Judge Won’t Reconsider Terror Watch List Case

     SAN FRANCISCO (CN) – A Malaysian woman who has spent years disputing her inclusion on various terror watch lists cannot rely on documents from 2013 to prove bad faith by the Justice Department, a federal judge ruled Saturday.
     Rahinah Ibrahim, a former Stanford grad student, successfully fought a mistake by an FBI agent that landed her on a terrorist database and the Transportation Security Administration’s no-fly list, and got her booted out of the United States in 2005.
     Earlier this year, U.S. District Judge William Alsup rebuked the government for its handling of Ibrahim’s case and ordered all agencies to remove her from their terror databases and watch lists. He did not, however, side with Ibrahim on her constitutional claims, including First Amendment, substantive due process and equal protection infringements.
     Ibrahim then asked Alsup to reconsider both his judgment and her request for $3.9 million in fees for her pro bono lawyers at McManis Faulkner. She filed a third request earlier this month based on documents posted to the Internet that allegedly prove that broken rules – and not a mistake by the FBI agent – landed Ibrahim on terror watch lists and kicked out of the United States.
     The Justice Department urged Alsup to deny Ibrahim’s request, citing – as it had so often during this case – national security. But in the end Alsup said the “March 2013 Watchlisting Guidelines” appeared on the government’s privilege list and so were available to Ibrahim before trial.

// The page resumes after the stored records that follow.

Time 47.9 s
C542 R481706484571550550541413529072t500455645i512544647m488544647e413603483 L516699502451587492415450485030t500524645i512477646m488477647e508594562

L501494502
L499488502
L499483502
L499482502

     “In this case, plaintiff’s counsel have not met their burden of proof as to reasonable diligence because the ‘March 2013 Watchlisting Guidance’ appeared on the government’s privilege log and plaintiff’s counsel never specifically moved to compel that document,” the eight-page ruling filed Saturday states. “This is not a case in which the government concealed that it was withholding under claim of privilege a document sought; rather, it did claim the privilege, identified it on a privilege log, and plaintiff’s counsel failed to move to compel that particular document.”
     While Ibrahim had argued that the document required authorities to apply a higher standard before nominating her to terror databases because she is considered a government official – as a professor at the University of Putra Malaysia – neither side proposed a finding of that fact during the trial, Alsup said.
     The judge also declined to reconsider her request for nearly $4 million in attorneys’ fees based on the DOJ’s “bad faith.”
     “Counsel for plaintiff’s final argument is that the attorney’s fees, expenses, and costs orders should be reconsidered because the defendants refused to produce the Watchlisting Guidance and the testimony of the government agents evidenced bad faith. Not so,” Alsup wrote. “None of this rises to the level of ‘bad faith’ warranting ‘a full fee based on counsel’s actual rates,’ especially since plaintiff’s counsel never specifically moved to compel the ‘March 2013 Watchlisting Guidance’ on the government’s privilege log during discovery. This order, for the third time, denies leave to seek reconsideration of the fees-and-expenses orders.”
     The issue of McManis Faulkner’s fees is being hashed out before a special master, ordered by Alsup after he called the bill for the eight-year case “grossly broad even to the point of seeking double recovery.”